中小企業こそ今知るべき「ゼロトラスト」の基本と始め方

26/02/04 10:04

テレワークが定着し、社外で業務を行うことが当たり前になった今、セキュリティのキーワードとして「ゼロトラスト」が注目されています。「言葉は聞くけれど、大企業の話でしょ?」と思っていませんか? 実は、リソースの限られる中堅・中小企業こそ、この考え方が重要になってきています。 今回は、ゼロトラストの基本概念から、なぜ今必要なのか、そして無理なく始める方法までを分かりやすく解説します。

そもそも「ゼロトラスト」とは?

ゼロトラスト(Zero Trust)とは、その名の通り「何も信頼しない」という性悪説に基づいたセキュリティの考え方です。

従来型(境界防御)との違い

これまでは社内ネットワークと社外(インターネット)の間に「壁(ファイアウォールなど)」を作り、「壁の内側(社内)は安全、外側は危険」とみなす「境界防御」が主流でした。

ゼロトラストはこの壁を取り払い、社内外問わずすべての通信を疑って検証することを基本とします。

  • 誰がアクセスしているか(本人確認)

  • どの端末でアクセスしているか(ウイルス感染の有無)

  • 権限が適切か(必要なデータ範囲に限定)

これらを毎回チェックするのがゼロトラストの基本です。

なぜ今、ゼロトラストが必要なのか?

背景には、働き方や攻撃手法の変化があります。

  1. テレワークとSaaSの普及
    社員が自宅や外出先からクラウドサービスへ直接アクセスすることが増え、従来の境界防御が有効でなくなりました。

  2. 巧妙化するサイバー攻撃
    サプライチェーン攻撃や社内でのラテラルムーブメントなど、「社内なら安全」という認識が通用しなくなっています。

  3. シャドーITの増加
    許可されていないアプリや個人端末(スマホ等)の利用がリスクとなり、管理外での情報漏洩対策が求められています。

ゼロトラストを実現する技術キーワード

ゼロトラストは単一の製品ではなく、複数の技術を組み合わせて実現します。主な機能を紹介します。

  • SWG(Secure Web Gateway)
    クラウドで社員のインターネットアクセスを一元管理・保護し、危険なサイトへのアクセスを遮断します。

  • ZTNA(Zero Trust Network Access)
    ユーザーごとに許可したアプリだけに接続を許可し、万一の侵入時も被害を最小限に抑えます。

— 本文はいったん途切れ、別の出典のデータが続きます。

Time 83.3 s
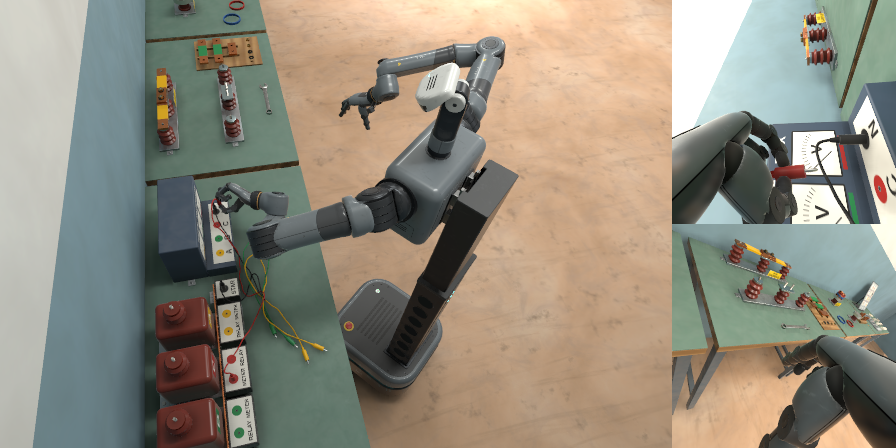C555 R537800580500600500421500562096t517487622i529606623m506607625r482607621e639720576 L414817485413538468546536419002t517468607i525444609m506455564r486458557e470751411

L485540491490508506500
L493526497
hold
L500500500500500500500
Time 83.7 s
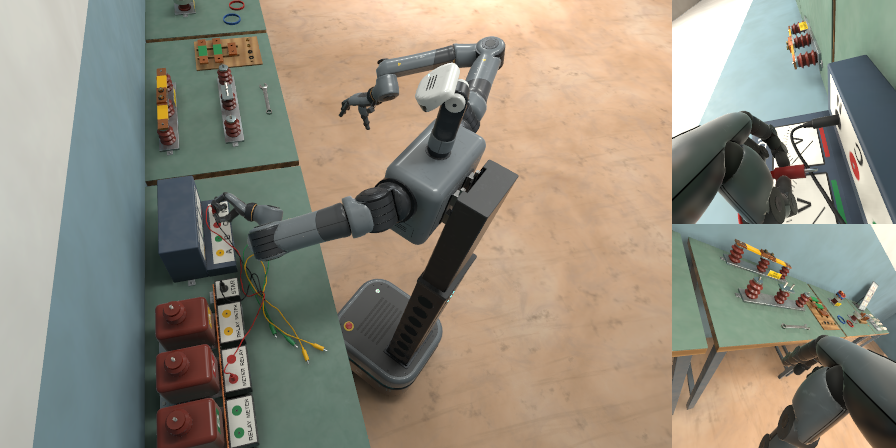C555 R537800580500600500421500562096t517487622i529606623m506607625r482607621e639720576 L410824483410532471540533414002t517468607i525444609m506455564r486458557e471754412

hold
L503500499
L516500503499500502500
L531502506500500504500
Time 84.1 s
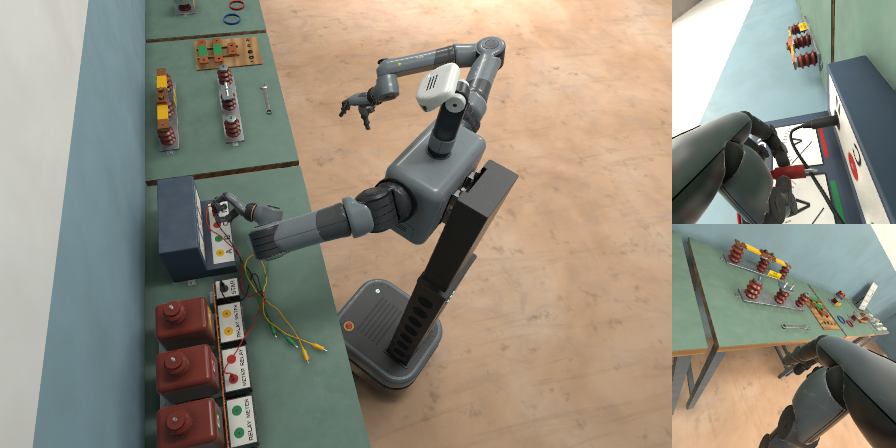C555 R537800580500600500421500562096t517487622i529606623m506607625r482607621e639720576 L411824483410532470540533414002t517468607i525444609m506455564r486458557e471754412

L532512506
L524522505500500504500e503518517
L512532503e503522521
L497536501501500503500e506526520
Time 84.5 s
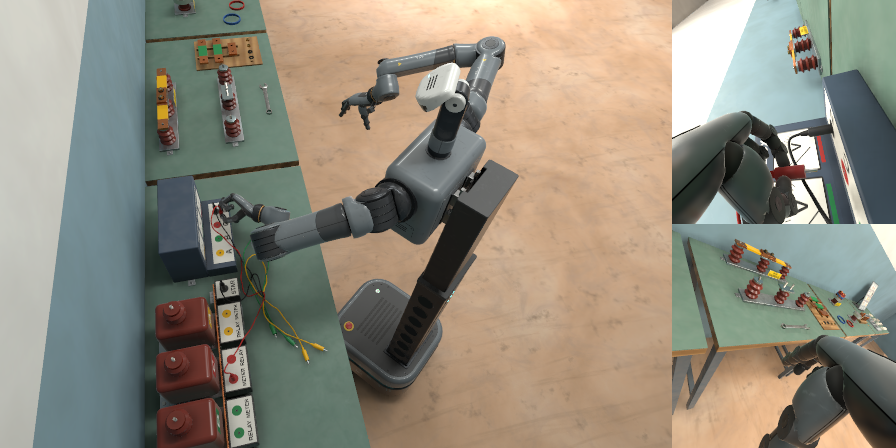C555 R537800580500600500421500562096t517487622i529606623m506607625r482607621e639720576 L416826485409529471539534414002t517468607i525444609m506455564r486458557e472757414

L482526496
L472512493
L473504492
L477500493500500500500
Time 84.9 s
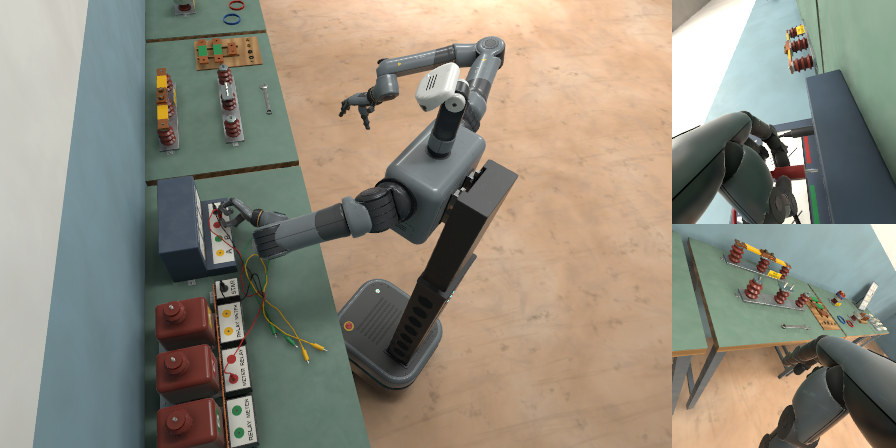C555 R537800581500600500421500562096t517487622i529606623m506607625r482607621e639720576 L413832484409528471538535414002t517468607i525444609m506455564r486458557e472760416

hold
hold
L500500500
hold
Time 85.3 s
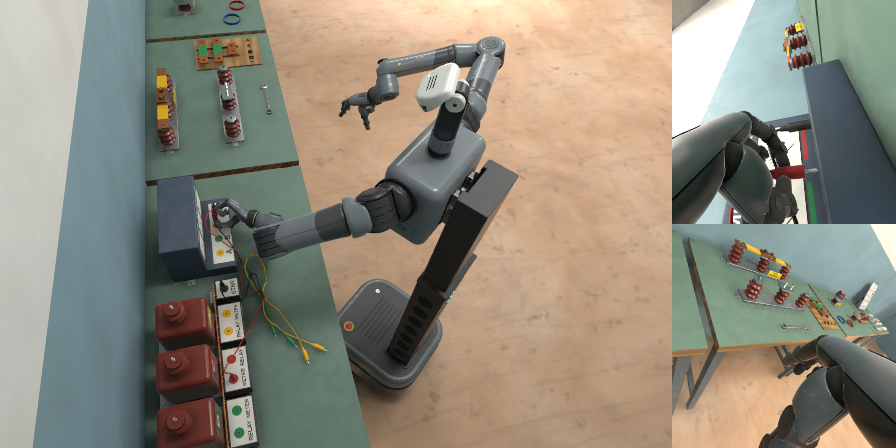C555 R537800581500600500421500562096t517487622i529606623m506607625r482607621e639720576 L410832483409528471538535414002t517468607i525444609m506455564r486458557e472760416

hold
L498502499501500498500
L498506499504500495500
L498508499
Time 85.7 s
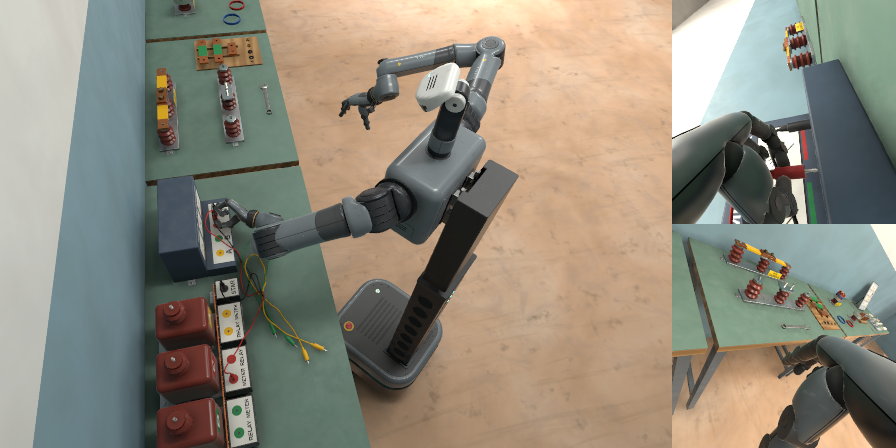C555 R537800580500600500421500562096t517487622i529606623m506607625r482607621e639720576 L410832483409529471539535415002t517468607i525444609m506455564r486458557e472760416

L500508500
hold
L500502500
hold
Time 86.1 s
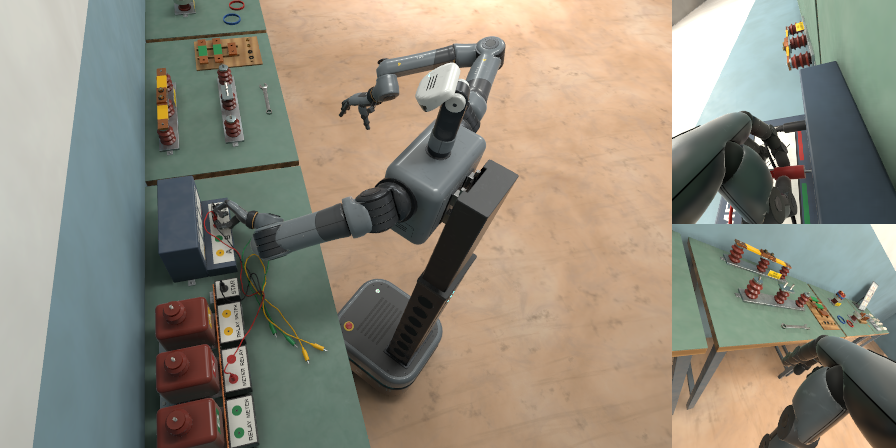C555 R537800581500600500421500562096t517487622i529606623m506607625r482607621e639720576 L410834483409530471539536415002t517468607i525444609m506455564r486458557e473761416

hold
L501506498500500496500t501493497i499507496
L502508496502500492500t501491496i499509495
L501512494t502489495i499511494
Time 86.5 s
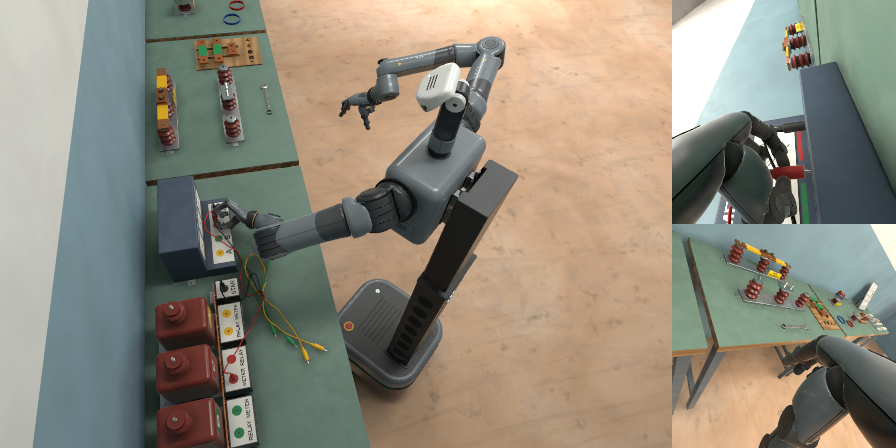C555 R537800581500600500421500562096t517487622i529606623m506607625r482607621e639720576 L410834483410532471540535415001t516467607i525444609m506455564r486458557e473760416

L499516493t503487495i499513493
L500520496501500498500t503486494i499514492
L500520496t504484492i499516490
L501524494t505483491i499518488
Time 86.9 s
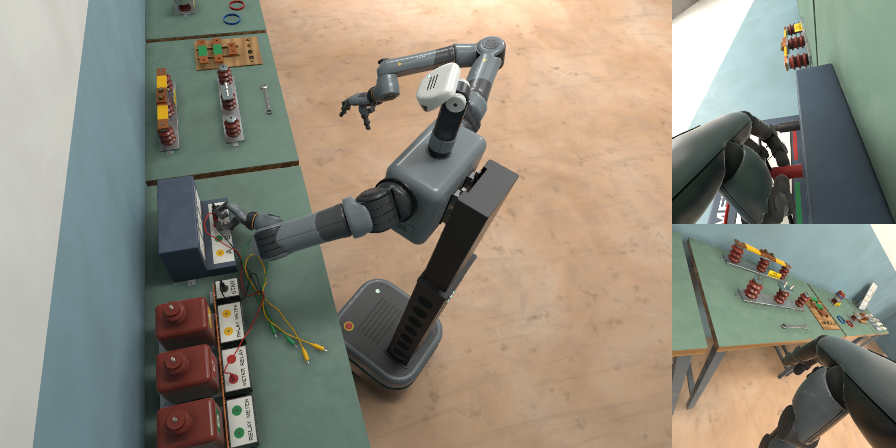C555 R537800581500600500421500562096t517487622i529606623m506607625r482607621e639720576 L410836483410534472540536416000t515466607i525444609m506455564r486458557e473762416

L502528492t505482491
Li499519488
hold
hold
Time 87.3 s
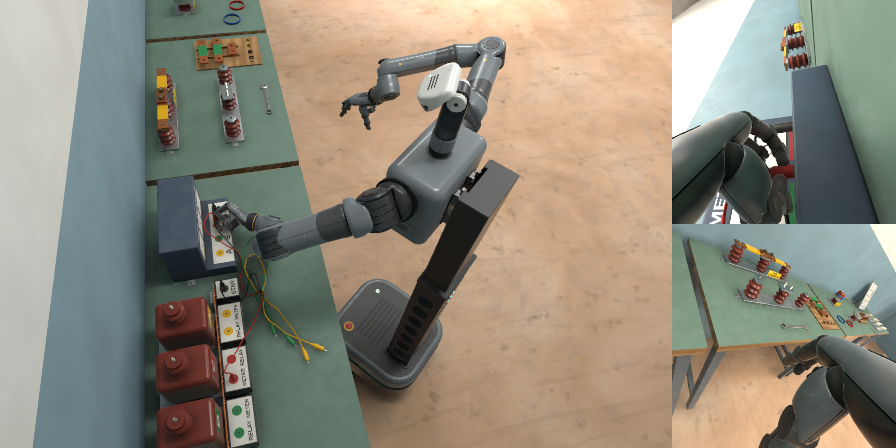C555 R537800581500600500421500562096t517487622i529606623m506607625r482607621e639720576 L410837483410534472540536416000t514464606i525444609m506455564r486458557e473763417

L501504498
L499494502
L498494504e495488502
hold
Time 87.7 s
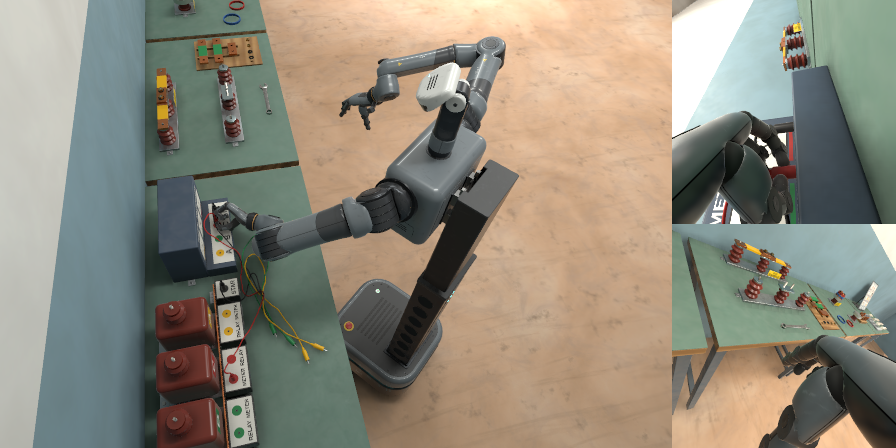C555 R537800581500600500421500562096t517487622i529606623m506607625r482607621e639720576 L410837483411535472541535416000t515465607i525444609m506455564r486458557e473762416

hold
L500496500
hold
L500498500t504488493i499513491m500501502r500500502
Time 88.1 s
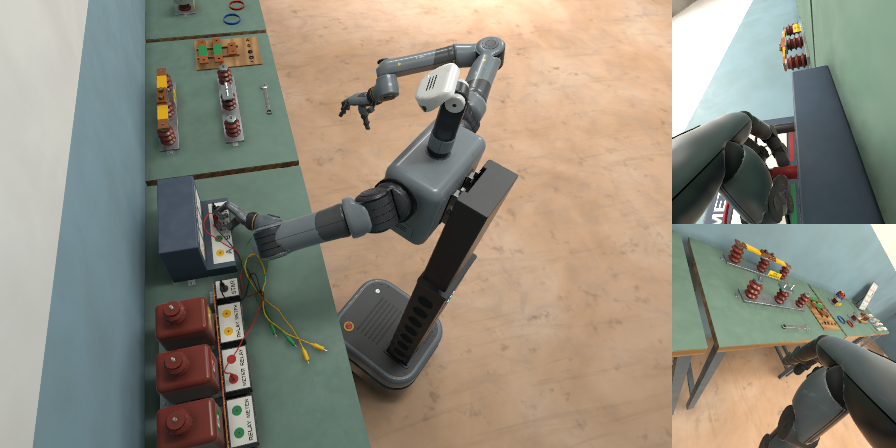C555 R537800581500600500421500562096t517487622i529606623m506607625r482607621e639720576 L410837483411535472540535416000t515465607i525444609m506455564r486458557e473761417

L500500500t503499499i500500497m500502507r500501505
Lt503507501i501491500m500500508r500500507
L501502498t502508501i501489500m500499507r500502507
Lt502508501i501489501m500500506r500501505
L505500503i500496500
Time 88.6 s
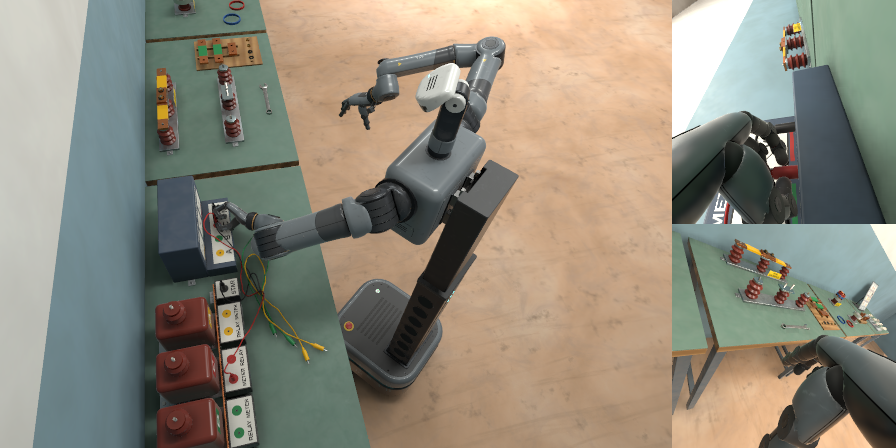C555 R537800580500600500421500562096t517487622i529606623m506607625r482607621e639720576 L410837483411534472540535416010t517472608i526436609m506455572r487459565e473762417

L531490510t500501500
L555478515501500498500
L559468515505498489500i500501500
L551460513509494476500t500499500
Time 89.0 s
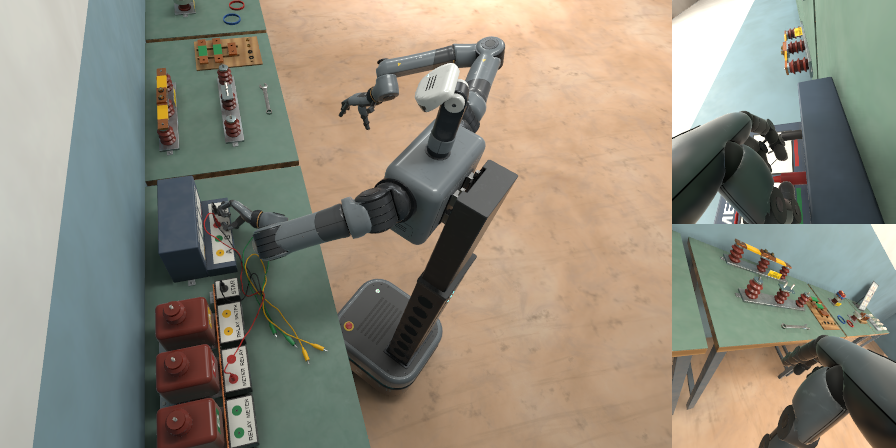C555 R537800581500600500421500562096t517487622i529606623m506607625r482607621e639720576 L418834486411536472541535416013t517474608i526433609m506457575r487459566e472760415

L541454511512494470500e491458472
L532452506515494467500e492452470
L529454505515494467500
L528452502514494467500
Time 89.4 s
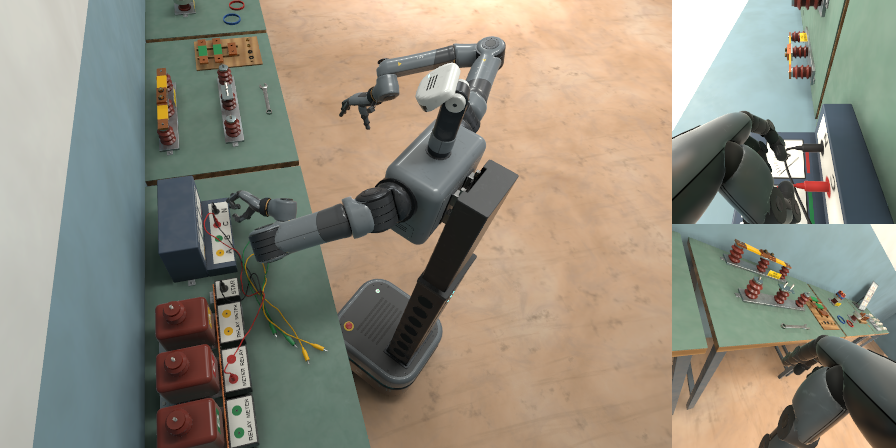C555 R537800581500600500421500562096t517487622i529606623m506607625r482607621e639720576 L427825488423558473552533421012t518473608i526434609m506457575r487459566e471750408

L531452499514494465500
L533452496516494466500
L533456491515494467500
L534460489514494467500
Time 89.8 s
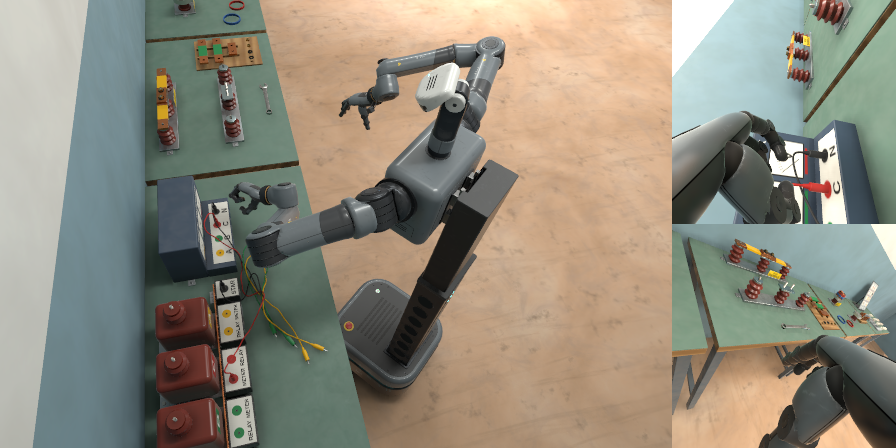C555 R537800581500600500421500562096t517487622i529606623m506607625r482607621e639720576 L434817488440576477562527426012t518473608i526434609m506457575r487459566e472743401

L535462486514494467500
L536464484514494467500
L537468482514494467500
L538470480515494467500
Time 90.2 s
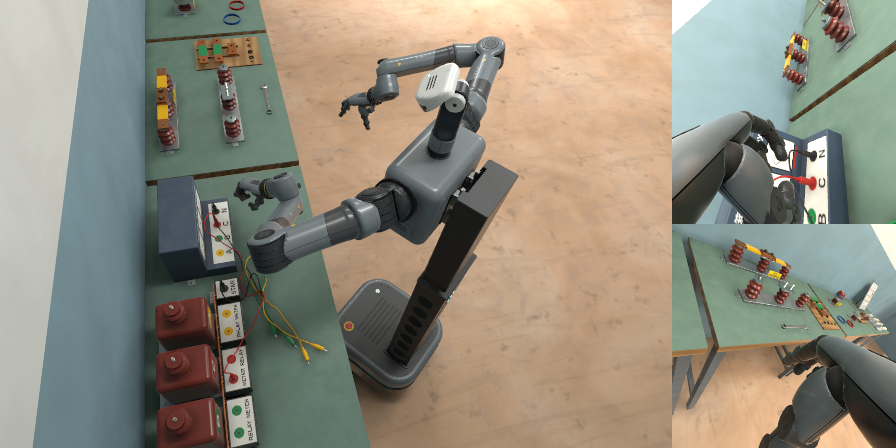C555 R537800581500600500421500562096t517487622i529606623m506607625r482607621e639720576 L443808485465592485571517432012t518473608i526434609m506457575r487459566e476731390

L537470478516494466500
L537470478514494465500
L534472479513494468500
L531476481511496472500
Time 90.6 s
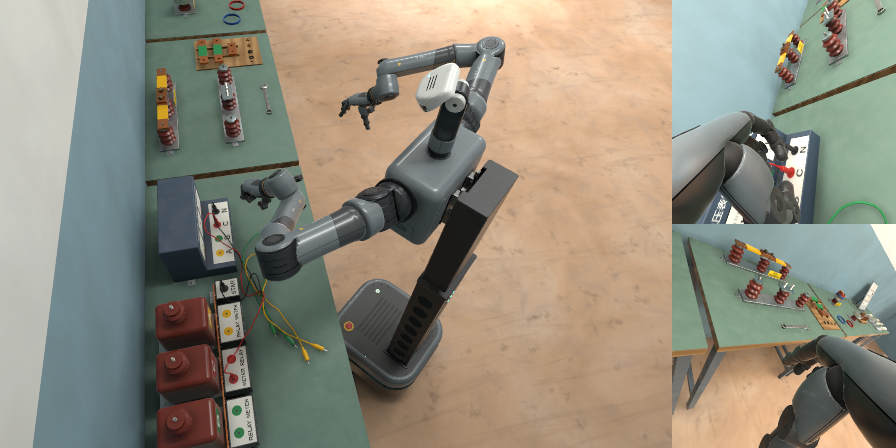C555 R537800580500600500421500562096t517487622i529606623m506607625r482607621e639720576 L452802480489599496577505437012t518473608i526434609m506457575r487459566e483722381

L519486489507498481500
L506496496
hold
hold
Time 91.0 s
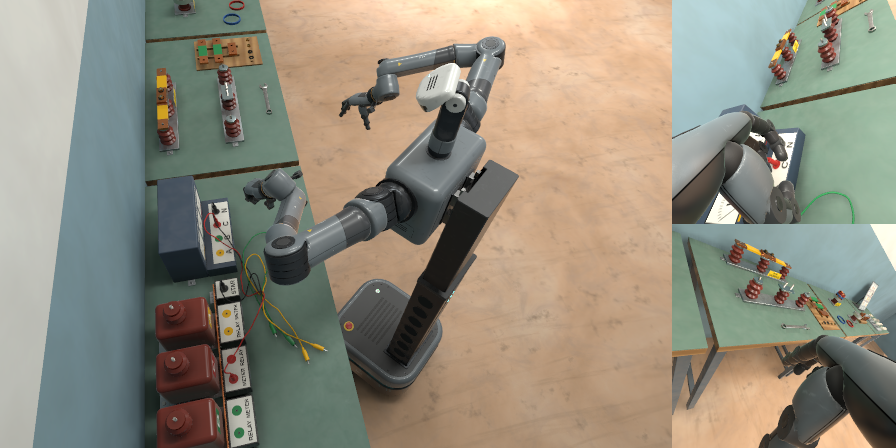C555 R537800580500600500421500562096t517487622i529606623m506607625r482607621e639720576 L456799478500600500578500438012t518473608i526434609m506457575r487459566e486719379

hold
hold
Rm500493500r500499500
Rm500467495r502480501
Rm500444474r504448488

  • IDaaS(Identity as a Service)
    複数クラウドサービスのID管理を統合し、シングルサインオンや多要素認証を提供します。

  • EDR / MDM
    端末の監視やウイルス対策、紛失時の対応を行います。

中堅・中小企業は「スモールスタート」がおすすめ

すべてを一度に導入する必要はありません。導入・運用負担を軽減するため、クラウド型ソリューション(例: SWGやZTNAなどを統合したサービス)を使えば、ハードウェア不要でユーザー数に応じた料金体系なので、中堅・中小企業にも適しています。

導入のステップ例

  1. 現状把握:重要データの所在や、誰がアクセスしているか整理する

  2. ID管理の強化:IDaaS等の導入、多要素認証(MFA)の徹底

  3. インターネットアクセス保護:VPN依存を減らし、SWG等で社外アクセスを防御

まとめ

ゼロトラストは「大企業だけのもの」ではありません。場所を問わず安全に働ける環境づくりは、企業の競争力向上にもつながります。

まずは「社内は安全」という思い込みを捨て、クラウド型セキュリティサービスの活用で小さく始めてみましょう。